0431b1c verified 16 days ago

2.98 kB

license: other
license_name: ntu-s-lab-license-1.0
license_link: https://github.com/hzxie/DynamicVLA/blob/master/LICENSE
tags:
  - robotics
  - vision-language-action
  - vla
  - dynamicvla
  - flow-matching
  - manipulation
datasets:
  - hzxie/DOM

DynamicVLA — DOM (full fine-tune checkpoint)

A DynamicVLA policy trained on the DOM dataset (hzxie/DOM) for dynamic-object manipulation.

⚠️ Mid-training checkpoint (~epoch 18, train loss ≈ 0.0007–0.003).

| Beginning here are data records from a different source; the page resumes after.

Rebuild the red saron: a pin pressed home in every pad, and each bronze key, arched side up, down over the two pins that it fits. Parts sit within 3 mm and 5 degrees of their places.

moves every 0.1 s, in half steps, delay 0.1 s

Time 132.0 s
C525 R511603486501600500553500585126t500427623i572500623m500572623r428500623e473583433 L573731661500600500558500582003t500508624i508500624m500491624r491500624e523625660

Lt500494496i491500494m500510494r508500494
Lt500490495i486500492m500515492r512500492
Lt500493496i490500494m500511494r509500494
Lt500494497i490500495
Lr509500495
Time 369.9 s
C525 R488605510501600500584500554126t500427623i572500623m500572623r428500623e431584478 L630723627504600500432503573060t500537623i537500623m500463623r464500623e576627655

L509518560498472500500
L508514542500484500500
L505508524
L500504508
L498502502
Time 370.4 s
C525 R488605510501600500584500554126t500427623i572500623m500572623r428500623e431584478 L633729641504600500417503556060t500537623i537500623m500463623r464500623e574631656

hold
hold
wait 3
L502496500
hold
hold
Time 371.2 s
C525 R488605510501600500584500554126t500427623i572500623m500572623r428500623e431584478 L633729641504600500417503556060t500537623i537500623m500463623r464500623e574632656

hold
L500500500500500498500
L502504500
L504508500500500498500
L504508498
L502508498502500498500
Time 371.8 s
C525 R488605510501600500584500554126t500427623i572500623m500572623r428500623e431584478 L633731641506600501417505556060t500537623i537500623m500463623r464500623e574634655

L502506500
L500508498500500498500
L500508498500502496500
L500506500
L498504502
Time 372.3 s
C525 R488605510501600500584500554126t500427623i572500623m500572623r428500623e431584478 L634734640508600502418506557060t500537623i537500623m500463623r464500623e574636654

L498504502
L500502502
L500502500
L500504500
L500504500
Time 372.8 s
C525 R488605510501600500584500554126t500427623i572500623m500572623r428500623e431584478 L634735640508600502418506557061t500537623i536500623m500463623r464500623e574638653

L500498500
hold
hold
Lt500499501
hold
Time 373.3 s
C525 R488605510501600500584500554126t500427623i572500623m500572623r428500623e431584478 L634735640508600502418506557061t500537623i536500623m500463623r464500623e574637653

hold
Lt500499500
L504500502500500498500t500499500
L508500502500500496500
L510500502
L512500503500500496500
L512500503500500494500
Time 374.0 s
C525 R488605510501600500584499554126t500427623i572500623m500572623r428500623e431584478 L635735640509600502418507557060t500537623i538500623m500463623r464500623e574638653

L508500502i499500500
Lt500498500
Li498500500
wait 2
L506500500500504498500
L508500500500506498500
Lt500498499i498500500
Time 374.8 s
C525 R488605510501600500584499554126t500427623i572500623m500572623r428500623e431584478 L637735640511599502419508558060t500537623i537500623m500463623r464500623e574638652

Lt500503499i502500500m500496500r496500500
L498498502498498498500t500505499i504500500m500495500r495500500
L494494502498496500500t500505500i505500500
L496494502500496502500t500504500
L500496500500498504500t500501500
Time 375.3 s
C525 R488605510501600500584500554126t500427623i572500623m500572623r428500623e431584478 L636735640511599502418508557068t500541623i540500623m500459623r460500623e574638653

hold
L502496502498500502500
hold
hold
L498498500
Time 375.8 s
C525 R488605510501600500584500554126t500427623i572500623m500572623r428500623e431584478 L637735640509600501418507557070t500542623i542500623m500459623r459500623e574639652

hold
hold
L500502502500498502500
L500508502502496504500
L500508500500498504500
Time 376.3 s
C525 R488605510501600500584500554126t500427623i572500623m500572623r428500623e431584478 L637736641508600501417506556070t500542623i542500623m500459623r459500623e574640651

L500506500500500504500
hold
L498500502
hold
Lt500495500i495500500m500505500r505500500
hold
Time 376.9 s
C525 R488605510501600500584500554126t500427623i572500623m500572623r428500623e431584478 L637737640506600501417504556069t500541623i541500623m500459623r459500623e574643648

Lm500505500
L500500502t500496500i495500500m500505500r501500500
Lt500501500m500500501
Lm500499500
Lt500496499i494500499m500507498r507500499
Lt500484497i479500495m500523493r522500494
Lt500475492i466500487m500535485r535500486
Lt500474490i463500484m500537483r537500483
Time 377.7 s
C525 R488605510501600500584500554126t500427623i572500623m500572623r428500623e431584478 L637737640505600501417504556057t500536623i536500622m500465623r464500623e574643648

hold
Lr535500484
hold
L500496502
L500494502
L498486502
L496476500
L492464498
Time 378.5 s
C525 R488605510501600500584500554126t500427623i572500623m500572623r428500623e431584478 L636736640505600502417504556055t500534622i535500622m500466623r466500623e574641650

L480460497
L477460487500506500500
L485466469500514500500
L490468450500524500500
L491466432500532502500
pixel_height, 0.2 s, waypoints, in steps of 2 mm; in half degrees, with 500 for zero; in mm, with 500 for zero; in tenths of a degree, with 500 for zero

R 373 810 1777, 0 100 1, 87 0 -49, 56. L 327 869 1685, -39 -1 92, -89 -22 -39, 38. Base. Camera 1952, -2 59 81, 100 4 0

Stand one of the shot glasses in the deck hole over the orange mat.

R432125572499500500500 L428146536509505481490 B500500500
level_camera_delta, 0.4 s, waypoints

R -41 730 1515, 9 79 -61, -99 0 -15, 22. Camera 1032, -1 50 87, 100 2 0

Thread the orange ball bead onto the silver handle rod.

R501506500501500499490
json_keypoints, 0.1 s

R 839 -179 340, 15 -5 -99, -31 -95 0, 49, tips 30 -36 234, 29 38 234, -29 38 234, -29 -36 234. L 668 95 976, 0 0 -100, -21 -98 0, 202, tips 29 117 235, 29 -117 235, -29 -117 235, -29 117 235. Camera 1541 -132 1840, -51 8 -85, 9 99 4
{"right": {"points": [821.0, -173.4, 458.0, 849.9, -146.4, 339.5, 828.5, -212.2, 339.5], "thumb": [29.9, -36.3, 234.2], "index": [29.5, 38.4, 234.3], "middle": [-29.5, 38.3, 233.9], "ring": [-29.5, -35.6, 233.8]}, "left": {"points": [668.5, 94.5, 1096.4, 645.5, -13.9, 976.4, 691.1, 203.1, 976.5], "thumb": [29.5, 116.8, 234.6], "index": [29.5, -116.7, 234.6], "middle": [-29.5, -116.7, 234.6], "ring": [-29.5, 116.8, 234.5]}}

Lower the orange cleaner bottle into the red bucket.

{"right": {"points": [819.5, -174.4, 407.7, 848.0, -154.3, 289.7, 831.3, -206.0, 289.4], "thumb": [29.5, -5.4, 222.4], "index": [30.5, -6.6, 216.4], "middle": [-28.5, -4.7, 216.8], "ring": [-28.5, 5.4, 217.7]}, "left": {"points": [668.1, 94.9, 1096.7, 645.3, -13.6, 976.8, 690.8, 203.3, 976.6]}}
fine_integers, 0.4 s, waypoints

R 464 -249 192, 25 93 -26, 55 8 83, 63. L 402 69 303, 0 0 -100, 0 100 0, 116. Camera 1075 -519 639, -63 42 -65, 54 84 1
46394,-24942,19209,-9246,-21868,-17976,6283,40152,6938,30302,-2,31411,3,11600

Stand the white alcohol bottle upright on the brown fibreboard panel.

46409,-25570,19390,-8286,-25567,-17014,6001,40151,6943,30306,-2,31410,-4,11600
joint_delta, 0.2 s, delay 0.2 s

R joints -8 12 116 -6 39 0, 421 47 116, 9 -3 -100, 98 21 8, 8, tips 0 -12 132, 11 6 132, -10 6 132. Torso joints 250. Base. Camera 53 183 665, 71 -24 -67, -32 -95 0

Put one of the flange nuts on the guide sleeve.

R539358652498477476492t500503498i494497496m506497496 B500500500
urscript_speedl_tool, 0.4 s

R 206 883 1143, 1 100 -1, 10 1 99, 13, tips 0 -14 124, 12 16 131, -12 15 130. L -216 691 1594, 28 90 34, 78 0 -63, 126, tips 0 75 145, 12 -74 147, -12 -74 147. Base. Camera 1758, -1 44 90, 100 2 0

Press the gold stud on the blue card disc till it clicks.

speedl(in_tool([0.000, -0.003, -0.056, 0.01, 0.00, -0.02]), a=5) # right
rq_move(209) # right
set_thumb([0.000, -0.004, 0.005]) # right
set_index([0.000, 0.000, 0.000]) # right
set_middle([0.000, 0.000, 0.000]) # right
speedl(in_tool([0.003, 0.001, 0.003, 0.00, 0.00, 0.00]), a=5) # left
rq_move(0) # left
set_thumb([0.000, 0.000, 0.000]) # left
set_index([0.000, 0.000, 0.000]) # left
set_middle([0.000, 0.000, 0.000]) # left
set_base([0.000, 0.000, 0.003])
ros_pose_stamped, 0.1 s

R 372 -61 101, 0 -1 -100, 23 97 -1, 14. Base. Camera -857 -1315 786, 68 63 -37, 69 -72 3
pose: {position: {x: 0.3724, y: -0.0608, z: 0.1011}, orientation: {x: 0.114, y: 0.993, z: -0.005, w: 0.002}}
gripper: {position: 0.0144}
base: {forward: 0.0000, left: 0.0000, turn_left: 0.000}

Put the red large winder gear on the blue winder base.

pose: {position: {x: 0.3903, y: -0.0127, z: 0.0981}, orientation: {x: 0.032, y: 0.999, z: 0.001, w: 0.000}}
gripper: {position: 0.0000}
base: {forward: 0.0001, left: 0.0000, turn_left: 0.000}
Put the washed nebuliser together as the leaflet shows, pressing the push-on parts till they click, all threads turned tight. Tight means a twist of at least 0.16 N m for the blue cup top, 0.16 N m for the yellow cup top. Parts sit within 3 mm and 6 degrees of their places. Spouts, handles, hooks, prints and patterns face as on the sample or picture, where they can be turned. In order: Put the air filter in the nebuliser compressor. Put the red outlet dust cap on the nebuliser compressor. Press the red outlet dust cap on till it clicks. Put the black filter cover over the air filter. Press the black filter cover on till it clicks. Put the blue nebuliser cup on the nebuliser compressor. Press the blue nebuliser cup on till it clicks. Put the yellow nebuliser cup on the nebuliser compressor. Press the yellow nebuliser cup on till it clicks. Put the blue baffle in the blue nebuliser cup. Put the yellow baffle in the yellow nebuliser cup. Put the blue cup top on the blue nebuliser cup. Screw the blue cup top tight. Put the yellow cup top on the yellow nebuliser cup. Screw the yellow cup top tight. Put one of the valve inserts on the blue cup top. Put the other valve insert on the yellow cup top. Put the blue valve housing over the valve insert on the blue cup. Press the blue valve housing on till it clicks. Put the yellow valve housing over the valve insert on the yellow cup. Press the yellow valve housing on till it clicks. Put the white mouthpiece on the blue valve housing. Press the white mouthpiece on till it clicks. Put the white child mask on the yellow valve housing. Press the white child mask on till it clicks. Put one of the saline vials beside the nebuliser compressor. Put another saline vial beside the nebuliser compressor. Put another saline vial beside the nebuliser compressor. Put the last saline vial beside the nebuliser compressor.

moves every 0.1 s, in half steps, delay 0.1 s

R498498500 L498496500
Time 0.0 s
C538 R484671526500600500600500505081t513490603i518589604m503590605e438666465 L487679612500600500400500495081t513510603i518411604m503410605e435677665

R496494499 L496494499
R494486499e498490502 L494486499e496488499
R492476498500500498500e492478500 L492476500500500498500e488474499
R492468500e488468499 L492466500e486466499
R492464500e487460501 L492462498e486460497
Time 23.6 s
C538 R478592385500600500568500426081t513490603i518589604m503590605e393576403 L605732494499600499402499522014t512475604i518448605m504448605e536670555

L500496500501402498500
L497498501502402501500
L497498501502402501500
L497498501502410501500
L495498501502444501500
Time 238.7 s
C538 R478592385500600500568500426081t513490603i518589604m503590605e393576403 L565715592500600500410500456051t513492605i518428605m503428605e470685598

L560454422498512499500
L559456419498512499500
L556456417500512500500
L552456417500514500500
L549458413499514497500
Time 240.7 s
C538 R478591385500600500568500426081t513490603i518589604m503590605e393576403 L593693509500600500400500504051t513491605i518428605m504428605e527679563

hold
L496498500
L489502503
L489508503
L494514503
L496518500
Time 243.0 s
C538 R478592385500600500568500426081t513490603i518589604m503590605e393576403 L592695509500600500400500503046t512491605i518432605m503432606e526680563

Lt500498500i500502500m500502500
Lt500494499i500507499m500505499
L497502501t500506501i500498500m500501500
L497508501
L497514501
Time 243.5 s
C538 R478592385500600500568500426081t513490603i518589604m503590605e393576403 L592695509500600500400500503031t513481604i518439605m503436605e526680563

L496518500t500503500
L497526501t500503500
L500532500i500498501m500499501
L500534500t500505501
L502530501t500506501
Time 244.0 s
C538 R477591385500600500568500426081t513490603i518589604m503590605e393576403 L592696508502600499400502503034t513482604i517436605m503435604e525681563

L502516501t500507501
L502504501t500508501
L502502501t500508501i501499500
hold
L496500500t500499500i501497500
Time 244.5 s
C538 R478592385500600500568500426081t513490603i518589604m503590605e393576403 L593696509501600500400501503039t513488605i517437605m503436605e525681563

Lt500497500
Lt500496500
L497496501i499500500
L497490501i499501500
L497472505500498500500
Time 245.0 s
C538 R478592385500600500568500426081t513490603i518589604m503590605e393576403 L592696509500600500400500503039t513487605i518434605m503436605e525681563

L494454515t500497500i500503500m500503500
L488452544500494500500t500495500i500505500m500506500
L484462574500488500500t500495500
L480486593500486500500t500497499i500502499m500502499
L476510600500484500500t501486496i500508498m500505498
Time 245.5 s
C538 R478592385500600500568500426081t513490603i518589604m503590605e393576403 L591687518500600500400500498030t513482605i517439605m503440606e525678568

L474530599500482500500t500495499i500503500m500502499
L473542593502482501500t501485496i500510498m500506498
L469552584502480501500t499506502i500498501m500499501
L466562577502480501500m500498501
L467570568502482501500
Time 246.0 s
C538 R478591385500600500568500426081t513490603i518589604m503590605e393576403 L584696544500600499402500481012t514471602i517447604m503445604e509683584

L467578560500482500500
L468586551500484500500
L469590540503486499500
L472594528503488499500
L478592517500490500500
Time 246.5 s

Self-contained and eval-ready (includes normalization buffers), but optimizer/scheduler state is not included (cannot resume optimizer momentum from this file).

Files in this repo

model.safetensors + config.json (root) — latest checkpoint (~epoch 18, a mid-epoch step snapshot, refreshed as training proceeds).
epoch0005/, epoch0010/ — clean epoch-milestone checkpoints (saved at the end of those epochs; load with subfolder="epoch0005" etc.). Note the folder name uses the internal epoch_idx, which equals the log's "Epoch N+1" (e.g. epoch0010 = the completed "Epoch 11").

Model

Architecture: DynamicVLA = SmolLM2-360M VLM backbone (16 layers) + FastViT vision encoder
- flow-matching action expert (cross-attention bridge, temporal-attention fusion).
Full fine-tune: vision, text, and connector are unfrozen (freeze_* = False) → all 430M parameters trainable (the stock config freezes the backbone and trains only ~99M).
Action chunk / horizon 20, 2 observation steps, delta actions, images padded to 384×384, cameras opst_cam + wrist_cam.

Training

Hardware: 8× NVIDIA H200.
Effective global batch 1280 = 80/GPU × 8 GPUs × grad-accum 2 (matches the paper's effective batch; the paper used 32× A100 × 40/GPU = 1280).
AdamW, lr 1e-4, betas (0.9, 0.95), wd 1e-10, cosine schedule + 1000 warmup steps.
This run does only the paper's mid-training stage on DOM (no COYO vision-language pre-training, no real-robot post-training), from off-the-shelf SmolLM2-360M + FastVLM-0.5B init.

Load / evaluate

from policies.dynamicvla.modeling_dynamicvla import DynamicVLAPolicy
policy = DynamicVLAPolicy.from_pretrained("mickeykang/dynamic-vla-DOM")               # latest (~epoch 18)
# policy = DynamicVLAPolicy.from_pretrained("mickeykang/dynamic-vla-DOM", subfolder="epoch0010")
policy.eval().cuda()

from_pretrained restores the normalization buffers from model.safetensors, so no dataset is needed to load/infer. For the DOM benchmark, serve with scripts/inference.py -p <dir> against the Isaac Lab simulations/evaluate.py eval server.

Notes

DOM contains some corrupt/truncated videos; a local utils/datasets.py resilience patch (substitute a valid sample on any decode error) is needed to train on the full set, but not to load/eval this checkpoint.